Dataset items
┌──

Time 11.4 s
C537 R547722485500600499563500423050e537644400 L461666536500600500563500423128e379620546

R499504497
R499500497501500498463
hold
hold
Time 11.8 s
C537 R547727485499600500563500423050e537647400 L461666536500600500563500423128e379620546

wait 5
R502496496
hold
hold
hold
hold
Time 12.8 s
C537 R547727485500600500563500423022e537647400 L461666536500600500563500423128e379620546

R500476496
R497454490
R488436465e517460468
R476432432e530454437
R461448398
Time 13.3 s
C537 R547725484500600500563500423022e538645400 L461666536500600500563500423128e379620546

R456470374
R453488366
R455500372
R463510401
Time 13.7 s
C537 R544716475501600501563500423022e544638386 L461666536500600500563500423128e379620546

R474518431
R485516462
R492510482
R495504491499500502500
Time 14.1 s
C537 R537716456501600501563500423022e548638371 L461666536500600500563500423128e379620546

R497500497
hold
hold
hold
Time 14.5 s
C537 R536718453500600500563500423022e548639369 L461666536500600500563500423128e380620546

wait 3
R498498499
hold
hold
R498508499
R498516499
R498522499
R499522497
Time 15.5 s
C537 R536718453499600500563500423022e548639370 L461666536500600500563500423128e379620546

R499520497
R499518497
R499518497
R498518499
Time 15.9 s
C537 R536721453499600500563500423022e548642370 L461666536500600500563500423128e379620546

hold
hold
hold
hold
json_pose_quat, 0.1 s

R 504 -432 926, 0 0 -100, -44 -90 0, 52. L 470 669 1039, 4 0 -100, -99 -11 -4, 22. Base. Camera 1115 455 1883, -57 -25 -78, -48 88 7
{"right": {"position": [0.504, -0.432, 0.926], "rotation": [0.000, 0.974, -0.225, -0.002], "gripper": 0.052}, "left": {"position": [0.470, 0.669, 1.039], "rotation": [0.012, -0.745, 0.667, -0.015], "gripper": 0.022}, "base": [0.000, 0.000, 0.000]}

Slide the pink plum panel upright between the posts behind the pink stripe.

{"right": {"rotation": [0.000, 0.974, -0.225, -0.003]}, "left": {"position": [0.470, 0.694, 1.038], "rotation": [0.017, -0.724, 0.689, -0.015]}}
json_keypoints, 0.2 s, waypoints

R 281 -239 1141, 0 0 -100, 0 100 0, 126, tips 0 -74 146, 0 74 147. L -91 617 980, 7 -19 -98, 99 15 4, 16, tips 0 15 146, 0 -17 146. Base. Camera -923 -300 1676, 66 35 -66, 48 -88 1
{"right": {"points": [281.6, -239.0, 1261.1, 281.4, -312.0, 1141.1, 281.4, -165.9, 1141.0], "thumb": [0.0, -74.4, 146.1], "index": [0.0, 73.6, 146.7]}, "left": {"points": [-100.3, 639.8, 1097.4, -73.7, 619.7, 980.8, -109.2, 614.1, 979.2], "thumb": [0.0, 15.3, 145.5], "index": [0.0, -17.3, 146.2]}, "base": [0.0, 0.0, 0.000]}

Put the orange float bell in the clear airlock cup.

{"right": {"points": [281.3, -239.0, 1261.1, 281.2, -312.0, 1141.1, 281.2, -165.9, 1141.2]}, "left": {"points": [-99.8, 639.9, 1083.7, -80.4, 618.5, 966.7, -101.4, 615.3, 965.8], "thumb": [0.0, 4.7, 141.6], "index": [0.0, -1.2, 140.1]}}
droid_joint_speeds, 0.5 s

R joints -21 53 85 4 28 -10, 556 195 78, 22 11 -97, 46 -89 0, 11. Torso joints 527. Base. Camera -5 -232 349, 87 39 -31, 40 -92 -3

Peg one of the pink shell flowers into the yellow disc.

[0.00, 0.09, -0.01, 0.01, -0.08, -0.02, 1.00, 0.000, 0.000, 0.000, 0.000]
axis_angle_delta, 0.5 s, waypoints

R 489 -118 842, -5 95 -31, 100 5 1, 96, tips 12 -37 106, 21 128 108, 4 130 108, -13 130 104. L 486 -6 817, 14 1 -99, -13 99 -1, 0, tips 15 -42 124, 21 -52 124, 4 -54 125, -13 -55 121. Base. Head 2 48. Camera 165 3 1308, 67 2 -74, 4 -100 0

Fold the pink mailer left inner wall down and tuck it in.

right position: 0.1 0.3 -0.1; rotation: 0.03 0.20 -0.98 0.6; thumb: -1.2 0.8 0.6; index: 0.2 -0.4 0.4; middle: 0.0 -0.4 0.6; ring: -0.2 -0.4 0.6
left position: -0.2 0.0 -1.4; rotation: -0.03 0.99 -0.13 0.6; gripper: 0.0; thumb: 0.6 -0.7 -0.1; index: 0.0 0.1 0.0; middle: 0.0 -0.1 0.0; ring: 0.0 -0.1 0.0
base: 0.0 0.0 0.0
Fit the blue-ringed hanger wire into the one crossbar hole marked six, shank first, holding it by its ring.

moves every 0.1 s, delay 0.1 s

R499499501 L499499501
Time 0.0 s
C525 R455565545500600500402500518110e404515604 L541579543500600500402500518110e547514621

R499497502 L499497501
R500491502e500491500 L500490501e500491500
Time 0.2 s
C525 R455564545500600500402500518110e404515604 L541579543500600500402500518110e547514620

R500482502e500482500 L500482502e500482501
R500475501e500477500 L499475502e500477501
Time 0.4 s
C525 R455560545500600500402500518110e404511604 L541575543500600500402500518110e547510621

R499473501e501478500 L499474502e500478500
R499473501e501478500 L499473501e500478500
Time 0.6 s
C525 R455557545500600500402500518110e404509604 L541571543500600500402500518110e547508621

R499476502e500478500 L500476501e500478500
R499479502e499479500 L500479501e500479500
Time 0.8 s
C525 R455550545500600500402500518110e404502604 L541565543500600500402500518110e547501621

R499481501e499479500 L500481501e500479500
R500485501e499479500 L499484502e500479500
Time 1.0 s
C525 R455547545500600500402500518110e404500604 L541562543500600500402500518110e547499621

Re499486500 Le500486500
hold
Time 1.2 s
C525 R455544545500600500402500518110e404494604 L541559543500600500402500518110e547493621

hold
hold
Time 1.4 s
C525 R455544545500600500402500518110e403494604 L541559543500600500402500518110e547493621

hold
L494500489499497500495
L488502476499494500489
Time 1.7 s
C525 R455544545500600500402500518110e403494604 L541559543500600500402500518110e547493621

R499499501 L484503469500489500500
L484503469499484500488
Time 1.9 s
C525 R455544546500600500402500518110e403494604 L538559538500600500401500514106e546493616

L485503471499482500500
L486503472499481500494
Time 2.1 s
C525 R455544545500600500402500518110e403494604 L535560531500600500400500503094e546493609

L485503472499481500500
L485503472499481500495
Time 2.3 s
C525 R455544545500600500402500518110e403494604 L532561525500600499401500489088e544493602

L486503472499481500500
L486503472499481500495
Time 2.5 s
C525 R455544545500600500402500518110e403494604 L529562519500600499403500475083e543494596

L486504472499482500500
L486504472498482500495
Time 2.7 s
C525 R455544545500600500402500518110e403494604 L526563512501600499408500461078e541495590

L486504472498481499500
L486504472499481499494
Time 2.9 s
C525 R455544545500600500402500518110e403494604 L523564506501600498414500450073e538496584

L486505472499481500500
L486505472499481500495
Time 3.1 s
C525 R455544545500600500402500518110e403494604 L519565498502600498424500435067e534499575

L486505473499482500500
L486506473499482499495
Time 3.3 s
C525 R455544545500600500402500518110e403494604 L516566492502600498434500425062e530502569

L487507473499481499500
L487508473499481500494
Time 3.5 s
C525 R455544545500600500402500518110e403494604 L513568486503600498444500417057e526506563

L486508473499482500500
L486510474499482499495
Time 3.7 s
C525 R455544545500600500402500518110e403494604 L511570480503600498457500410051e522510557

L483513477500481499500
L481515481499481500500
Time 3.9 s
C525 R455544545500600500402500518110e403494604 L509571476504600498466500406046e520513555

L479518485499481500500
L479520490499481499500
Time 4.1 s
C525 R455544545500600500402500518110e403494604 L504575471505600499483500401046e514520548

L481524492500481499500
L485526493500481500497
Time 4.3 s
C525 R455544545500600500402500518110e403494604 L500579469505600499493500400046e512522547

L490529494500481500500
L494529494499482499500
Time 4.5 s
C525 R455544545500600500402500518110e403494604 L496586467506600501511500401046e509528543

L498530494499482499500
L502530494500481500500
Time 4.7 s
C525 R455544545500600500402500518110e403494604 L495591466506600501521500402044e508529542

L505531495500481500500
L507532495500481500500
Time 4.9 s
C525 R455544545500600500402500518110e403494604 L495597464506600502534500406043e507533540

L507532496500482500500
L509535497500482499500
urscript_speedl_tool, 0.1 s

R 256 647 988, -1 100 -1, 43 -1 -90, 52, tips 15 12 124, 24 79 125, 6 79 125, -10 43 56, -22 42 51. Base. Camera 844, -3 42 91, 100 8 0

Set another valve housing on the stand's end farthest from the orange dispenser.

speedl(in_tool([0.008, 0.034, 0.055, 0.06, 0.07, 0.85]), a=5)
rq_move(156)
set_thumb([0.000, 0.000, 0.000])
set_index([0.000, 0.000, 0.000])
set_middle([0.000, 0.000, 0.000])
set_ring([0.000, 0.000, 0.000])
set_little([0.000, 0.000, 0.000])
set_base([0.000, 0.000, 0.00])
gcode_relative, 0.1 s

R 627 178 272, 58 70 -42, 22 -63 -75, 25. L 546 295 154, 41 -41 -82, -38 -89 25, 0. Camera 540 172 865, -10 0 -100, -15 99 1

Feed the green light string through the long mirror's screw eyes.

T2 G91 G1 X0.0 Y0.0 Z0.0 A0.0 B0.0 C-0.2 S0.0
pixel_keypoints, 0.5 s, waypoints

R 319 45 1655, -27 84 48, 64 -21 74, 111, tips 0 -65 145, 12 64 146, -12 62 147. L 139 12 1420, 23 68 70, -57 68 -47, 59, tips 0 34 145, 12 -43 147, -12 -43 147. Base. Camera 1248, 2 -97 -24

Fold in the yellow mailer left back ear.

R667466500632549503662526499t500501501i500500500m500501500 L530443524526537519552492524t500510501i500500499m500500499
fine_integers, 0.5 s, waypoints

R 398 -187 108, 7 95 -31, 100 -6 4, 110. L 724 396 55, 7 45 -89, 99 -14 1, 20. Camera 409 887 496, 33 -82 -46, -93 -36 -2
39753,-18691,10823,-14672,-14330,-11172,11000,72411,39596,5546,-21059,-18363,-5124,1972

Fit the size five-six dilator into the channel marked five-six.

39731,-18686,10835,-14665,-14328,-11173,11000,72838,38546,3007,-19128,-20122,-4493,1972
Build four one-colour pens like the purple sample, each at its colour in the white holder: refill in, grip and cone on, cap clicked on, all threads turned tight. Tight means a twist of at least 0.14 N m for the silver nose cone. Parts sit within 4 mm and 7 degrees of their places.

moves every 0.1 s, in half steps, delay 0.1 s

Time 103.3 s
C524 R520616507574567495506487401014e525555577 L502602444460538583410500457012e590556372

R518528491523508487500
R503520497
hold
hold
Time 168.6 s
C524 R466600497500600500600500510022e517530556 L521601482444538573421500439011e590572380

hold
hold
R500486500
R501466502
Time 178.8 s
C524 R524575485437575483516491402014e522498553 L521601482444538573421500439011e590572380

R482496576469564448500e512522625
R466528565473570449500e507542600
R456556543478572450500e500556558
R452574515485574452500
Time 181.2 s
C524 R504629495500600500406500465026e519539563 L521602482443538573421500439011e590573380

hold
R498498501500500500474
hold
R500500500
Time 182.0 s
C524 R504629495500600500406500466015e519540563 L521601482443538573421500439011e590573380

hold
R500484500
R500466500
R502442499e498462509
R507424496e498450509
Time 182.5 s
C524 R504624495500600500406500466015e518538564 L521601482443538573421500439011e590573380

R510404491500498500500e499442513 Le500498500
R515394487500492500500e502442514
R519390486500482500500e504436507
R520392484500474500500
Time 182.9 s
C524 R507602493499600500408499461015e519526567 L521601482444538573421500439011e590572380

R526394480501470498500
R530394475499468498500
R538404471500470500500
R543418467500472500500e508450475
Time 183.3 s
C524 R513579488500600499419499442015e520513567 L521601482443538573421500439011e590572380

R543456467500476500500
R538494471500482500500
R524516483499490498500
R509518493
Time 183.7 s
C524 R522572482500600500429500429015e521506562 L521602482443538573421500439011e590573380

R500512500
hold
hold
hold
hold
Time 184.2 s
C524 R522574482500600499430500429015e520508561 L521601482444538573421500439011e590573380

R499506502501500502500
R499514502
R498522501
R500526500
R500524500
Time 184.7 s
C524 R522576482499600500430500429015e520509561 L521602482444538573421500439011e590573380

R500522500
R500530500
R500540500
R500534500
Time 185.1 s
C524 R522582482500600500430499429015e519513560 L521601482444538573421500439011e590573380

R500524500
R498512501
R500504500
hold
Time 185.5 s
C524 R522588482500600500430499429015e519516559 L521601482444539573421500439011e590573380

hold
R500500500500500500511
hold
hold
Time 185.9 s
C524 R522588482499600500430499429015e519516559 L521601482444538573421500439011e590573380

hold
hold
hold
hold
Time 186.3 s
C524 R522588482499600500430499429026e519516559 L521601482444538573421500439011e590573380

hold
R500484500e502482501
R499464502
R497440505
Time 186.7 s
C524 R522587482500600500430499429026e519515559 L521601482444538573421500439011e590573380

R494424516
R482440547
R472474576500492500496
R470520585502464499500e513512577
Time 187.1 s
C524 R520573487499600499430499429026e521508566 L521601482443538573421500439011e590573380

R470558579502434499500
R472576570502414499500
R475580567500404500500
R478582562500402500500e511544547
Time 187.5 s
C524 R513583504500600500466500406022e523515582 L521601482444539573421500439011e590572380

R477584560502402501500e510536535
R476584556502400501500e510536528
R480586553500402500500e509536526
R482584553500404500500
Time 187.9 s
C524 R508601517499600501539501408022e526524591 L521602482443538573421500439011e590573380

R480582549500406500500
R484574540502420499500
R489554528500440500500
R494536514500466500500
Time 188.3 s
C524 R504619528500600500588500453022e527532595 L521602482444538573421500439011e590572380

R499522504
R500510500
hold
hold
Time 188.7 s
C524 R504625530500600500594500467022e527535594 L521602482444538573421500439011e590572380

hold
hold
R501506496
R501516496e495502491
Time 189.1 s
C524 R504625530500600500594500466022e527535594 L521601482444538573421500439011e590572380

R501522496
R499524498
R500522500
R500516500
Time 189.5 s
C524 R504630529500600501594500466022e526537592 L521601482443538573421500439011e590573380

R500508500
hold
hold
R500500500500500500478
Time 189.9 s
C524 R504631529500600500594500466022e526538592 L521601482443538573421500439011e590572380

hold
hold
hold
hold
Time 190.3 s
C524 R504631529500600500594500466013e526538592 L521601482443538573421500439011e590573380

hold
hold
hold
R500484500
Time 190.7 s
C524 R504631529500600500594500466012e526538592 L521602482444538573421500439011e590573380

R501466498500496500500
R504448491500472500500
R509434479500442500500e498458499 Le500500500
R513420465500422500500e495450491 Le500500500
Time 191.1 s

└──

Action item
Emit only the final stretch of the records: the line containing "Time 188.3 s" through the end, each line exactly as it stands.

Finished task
Time 188.3 s
C524 R504619528500600500588500453022e527532595 L521602482444538573421500439011e590572380

R499522504
R500510500
hold
hold
Time 188.7 s
C524 R504625530500600500594500467022e527535594 L521602482444538573421500439011e590572380

hold
hold
R501506496
R501516496e495502491
Time 189.1 s
C524 R504625530500600500594500466022e527535594 L521601482444538573421500439011e590572380

R501522496
R499524498
R500522500
R500516500
Time 189.5 s
C524 R504630529500600501594500466022e526537592 L521601482443538573421500439011e590573380

R500508500
hold
hold
R500500500500500500478
Time 189.9 s
C524 R504631529500600500594500466022e526538592 L521601482443538573421500439011e590572380

hold
hold
hold
hold
Time 190.3 s
C524 R504631529500600500594500466013e526538592 L521601482443538573421500439011e590573380

hold
hold
hold
R500484500
Time 190.7 s
C524 R504631529500600500594500466012e526538592 L521602482444538573421500439011e590573380

R501466498500496500500
R504448491500472500500
R509434479500442500500e498458499 Le500500500
R513420465500422500500e495450491 Le500500500
Time 191.1 s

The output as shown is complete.